Improdutivo especular sobre vias sem nome,
que ainda não estão no Waze. Essa hipotética alternativa só terá futuro como
“segunda via”; para isso, carecerá de fatos novos. Espremida entre direita e
esquerda, terá pouco espaço para se expandir e ir ao segundo turno. Dependerá
da fragilização de uma das margens que a oprimem. Pelas pesquisas, o nome de
Lula está consolidado. Já à margem direita, pelos motivos acima, nem tanto.
O impeachment é pouco provável. Ao
apaniguado Centrão, fiel da balança na Câmara, nesse momento mais interessa o
governo frágil e dependente - e mais à frente, será tarde. Há sombras que não
se pode descartar: no TSE, se analisa a impugnação da eleição da chapa
Bolsonaro/Mourão. Mas, por enquanto, seria ocioso contar com isso.
Contudo, é bom lembrar que mesmo num
ambiente de poucas perspectivas, no Brasil, tudo é possível. Ulysses Guimarães
alertava que política é feita de fatos novos - consta que, reunido com amigos,
mantinha cadeira reservada à “sua excelência, o fato novo”. Ele pode tardar,
mas frequentemente aparece. E desorganizam tudo.
Objetivamente, a desidratação política de
Bolsonaro seria um desses fatos. E, como sem Bolsonaro não haverá antibolsonarismo,
uma nova segunda via poderia ser aberta com as máquinas do antipetismo. A
inviabilidade, legal ou política, do presidente se sentaria na cadeira
reservada pelo Doutor Ulysses. São lances possíveis, num jogo ainda pouco
previsível.
Lula é sabedor disso e dos riscos num
eventual governo. Hoje, não se sente pressionado e joga com a ansiedade dos
outros. Em 2002, empurrou a divulgação da “Carta ao Povo Brasileiro” até junho.

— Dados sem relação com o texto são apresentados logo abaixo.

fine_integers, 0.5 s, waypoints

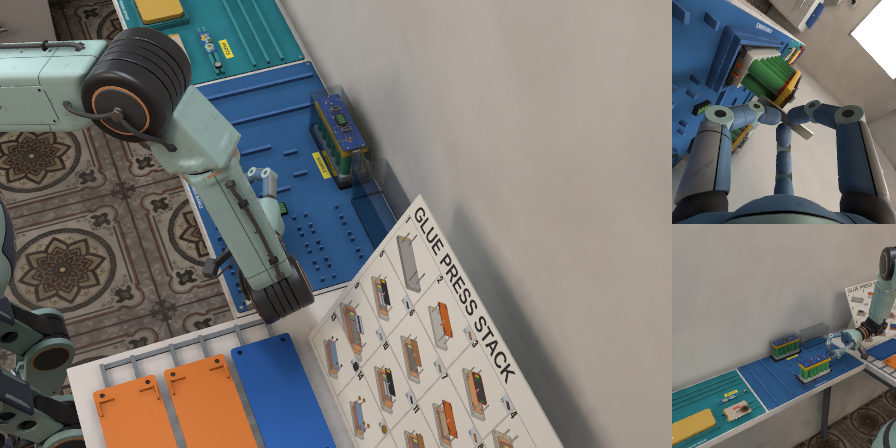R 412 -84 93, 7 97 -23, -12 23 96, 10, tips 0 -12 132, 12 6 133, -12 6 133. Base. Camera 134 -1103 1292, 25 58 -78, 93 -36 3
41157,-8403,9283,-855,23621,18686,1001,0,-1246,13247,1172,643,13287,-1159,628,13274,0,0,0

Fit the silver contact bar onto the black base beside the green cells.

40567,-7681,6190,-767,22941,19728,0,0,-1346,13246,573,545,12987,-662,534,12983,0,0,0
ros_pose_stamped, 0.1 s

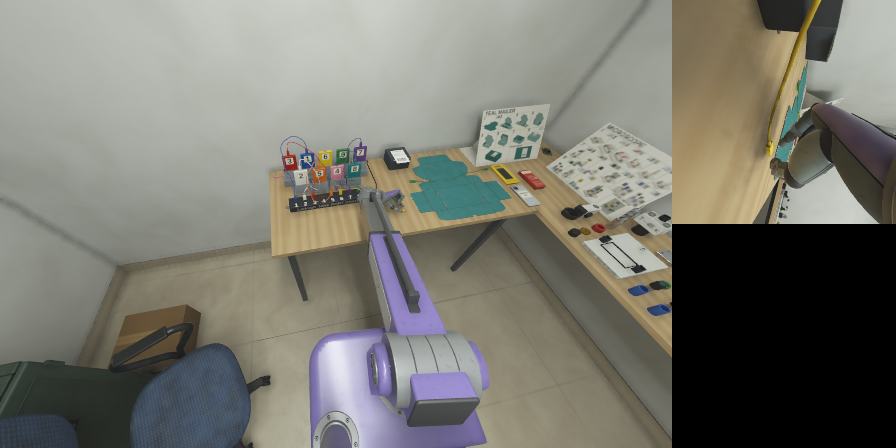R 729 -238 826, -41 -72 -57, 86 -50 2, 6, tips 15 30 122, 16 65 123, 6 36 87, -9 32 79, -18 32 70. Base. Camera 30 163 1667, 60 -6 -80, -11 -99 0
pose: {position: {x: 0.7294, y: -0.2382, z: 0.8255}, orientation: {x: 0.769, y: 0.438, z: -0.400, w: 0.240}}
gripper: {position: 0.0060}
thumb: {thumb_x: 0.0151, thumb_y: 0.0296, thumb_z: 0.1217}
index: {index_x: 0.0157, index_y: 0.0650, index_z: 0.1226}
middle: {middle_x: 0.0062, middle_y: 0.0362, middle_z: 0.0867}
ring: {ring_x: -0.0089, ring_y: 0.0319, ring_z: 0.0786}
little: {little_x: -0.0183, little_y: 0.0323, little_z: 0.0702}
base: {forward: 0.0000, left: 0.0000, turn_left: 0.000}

O presente, entretanto, é mais inclemente: mais cedo do que mais tarde, terá que
emitir sinais claros do que pretende. A quem o criticava por decidir apenas sob
pressão, Ulysses respondia: “sim, eu só decido sob pressão”. Sob pressão, Lula
também pode criar um fato novo. É bom ficar de olho no jogo.
*Carlos Melo é cientista político e professor senior fellow do Insper.